11. Smooth the fabric with your hands – pressing out to all sides. Start on one side of the ottoman and using a staple gun and pulling fabric taut. Apply one staple on the underside of the wood table top. Repeat this directly across from this staple and then one on the other two sides – like north, south, east, and west.
12. Then add one staple to each corner, making sure to pull the fabric taut before stapling. You may have to staple the fabric to the base on the corners depending on how much the table top overhangs in each corner. Step back to see if fabric is straight on the top. If it is then proceed to staple the rest of the fabric to the underside of top. I found if I started from the center of each side and worked to the right corner , then the left I got a much smoother look. The corners are where you will have to hand pleat the fabric and then staple. Remember to pull the fabric tight, before you place a staple. Keep looking at the top to make sure the foam edge is even – you want to keep the tautness of the fabric the same all around. Use point nose pliers to remove a staple if you have to re-do an area.

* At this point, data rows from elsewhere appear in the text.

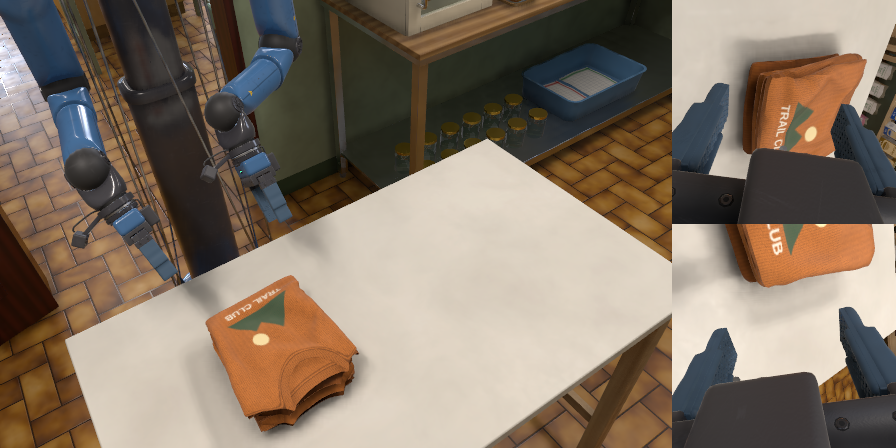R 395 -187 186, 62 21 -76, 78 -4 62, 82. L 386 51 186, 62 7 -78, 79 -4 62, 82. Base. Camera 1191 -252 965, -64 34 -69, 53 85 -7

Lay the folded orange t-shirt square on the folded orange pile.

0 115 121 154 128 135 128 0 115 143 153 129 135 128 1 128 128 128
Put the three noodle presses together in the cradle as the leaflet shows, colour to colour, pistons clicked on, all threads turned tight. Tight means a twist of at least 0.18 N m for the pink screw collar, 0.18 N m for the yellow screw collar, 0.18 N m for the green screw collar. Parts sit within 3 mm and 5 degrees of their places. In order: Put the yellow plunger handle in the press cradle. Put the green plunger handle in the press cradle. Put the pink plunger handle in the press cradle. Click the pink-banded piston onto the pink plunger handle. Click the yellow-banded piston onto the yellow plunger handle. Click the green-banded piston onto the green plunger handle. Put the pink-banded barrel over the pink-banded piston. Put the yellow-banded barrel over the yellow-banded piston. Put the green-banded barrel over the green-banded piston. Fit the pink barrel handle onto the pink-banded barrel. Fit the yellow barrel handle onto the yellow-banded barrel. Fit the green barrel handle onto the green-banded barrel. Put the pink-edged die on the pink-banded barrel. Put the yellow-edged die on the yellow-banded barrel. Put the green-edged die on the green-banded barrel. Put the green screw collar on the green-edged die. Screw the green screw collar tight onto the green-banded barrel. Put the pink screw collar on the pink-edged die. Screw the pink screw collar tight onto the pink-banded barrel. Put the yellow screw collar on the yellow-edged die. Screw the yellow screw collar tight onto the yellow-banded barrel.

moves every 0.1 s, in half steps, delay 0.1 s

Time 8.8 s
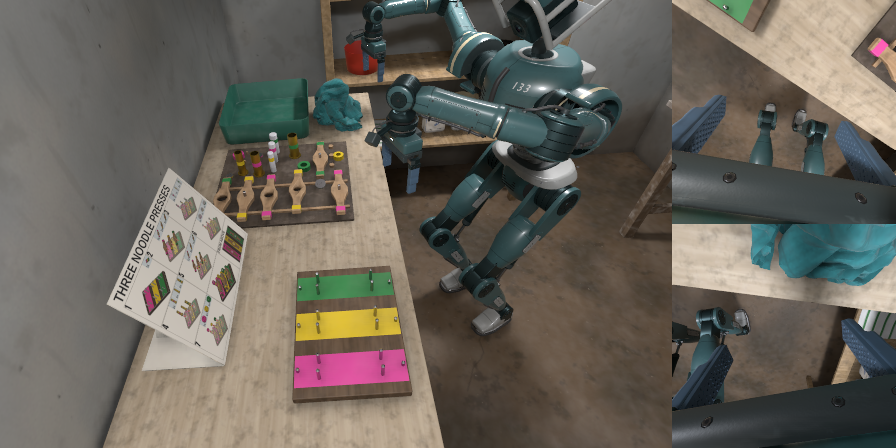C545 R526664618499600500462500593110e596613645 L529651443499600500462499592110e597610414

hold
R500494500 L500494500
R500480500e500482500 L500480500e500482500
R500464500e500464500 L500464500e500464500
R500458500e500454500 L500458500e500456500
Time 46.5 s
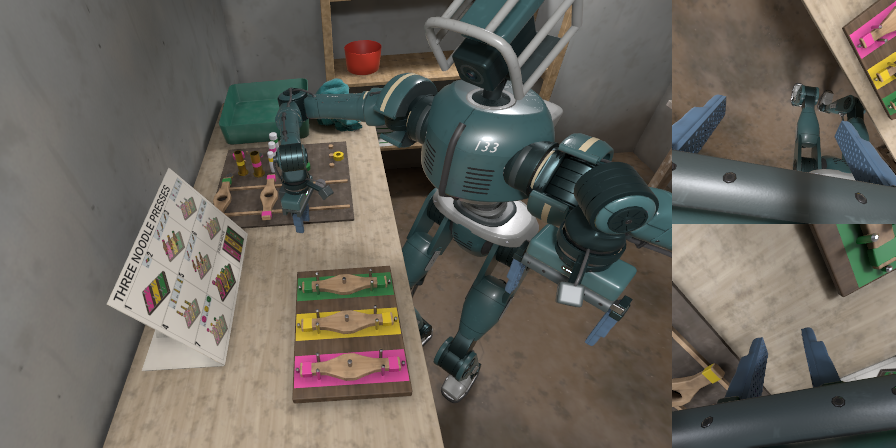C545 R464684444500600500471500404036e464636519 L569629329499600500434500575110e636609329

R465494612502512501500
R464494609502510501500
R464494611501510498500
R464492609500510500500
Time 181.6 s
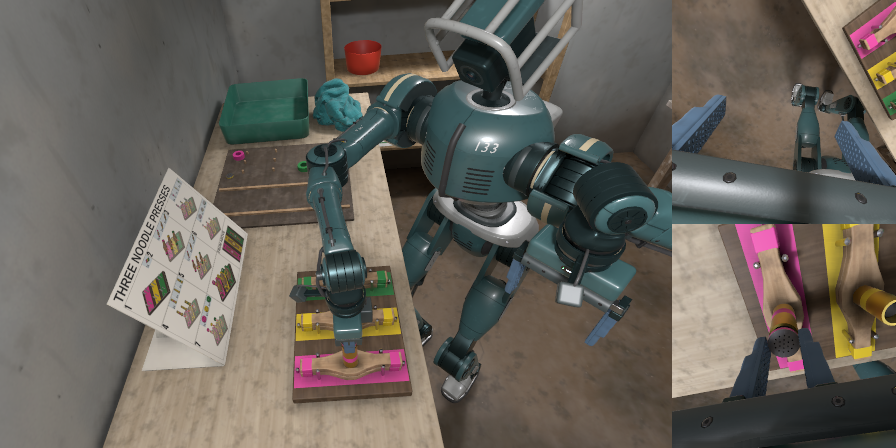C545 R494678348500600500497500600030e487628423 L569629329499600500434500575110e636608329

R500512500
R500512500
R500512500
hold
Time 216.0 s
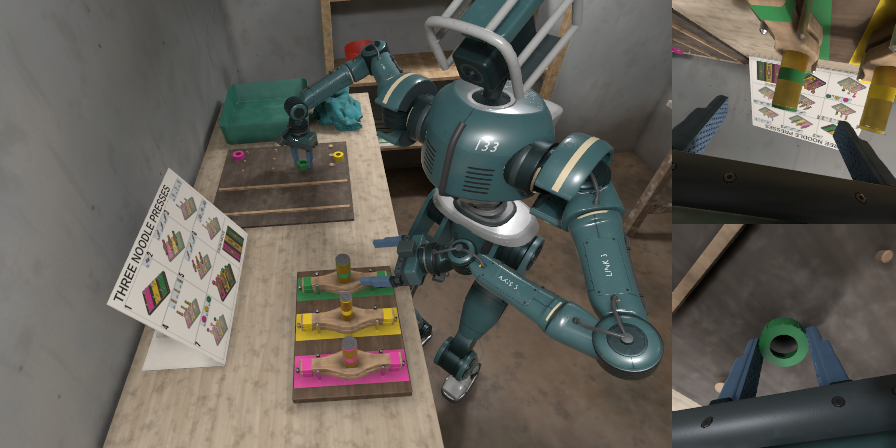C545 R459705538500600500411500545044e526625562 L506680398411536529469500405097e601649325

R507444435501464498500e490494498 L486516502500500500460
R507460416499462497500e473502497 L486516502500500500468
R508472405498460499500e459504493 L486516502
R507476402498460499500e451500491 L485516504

13. I also found once I got the fabric pretty much on, I flipped the ottoman and put one foot into the ottoman to compress the foam a bit, so I could gather more fabric to staple on the underside to get a more taut and even look.
14. Lots of stapling – just keep pulling fabric and stapling until you are happy with how the side of the top looks.
15. This is what it will look like. You can trim the fabric underneath, but I left it to help fan out the pleated skirt.
This is the no-sew part. If you are a sewer you just need to make a hem on the top and bottom of the skirt piece which is 5 yards long.
1. Measure the height of your ottoman using a yardstick from the floor to the top edge of the table top. Angle the yardstick out to resemble how the pleats will fan out. Add 2-inches to this measurement. My measurement was 15 –inches. (Since I used the reverse side of my fabric – I used the finished selvage edge and didn’t need to make a hem on this side. I used a T-square yardstick to measure 15-inches and marked it with a pencil. I did this along the 5 yards of fabric and then connected all my marks and drew a pencil line.
2. Cut fabric on line with scissors. I love my electric scissors – they make cutting FAST.
3. To make a no-sew hem:
1. Fold over raw edge 1/2 – inch and press.
2. Fold over again 1/2 –inch and press.
3. Place HeatnBond paper side up under second fold.
4. Using a hot iron – press over the paper. Let cool.
5. Once cooled remove paper from adhesive.
6. Fold edge over and press again until fabric is bonded. Let cool.
7. You have a finished edge.
4. The skirt fabric needs to be stiff so the pleats keep their shape and fan out. The skirt would end up looking droopy without the stiffness. You don’t want wimpy. Piece the iron on craft interfacing to the back side of the fabric – don’t have to cover the hems. The shiny side of the interfacing goes down and you use a steam iron to adhere.
1. I created 2- 3/4” box pleats and used one of those little sewing gauges to make sure I kept the size of each pleat the same. I placed my ironing board in my family room, put a movie on the TV and started pleated. It took me about 2 hours. It is not hard – just a bit time consuming. You can see at the bottom of the pleat how the fabric looks underneath.
2. As I made each pleat I pinned it in place. Each side of the underside of the pleat is 1-1/4-inches. I measured and then pinned and then formed the pleat with my hand and then pressed with a hot iron.
3. This is how it will start to look. Make sure to keep about 3 inches of unpleated fabric at the start and then again at the end so you have some extra fabric to match the ends up when you tack it onto the edge of the ottoman.
4. It will end up looking like this. See how the interfacing makes the fabric stand up on its own. Using decorative tacks and a hammer, attach skirt to the edge of the table top. Feel with your finger where the top of the edge is and line up the top edge of the skirt. This will help you keep the skirt and the tack placement straight.
My no sew ottoman came out even better than I envisioned. The no-sew way means lots of ironing board time, but it was worth it – I love my new ottoman.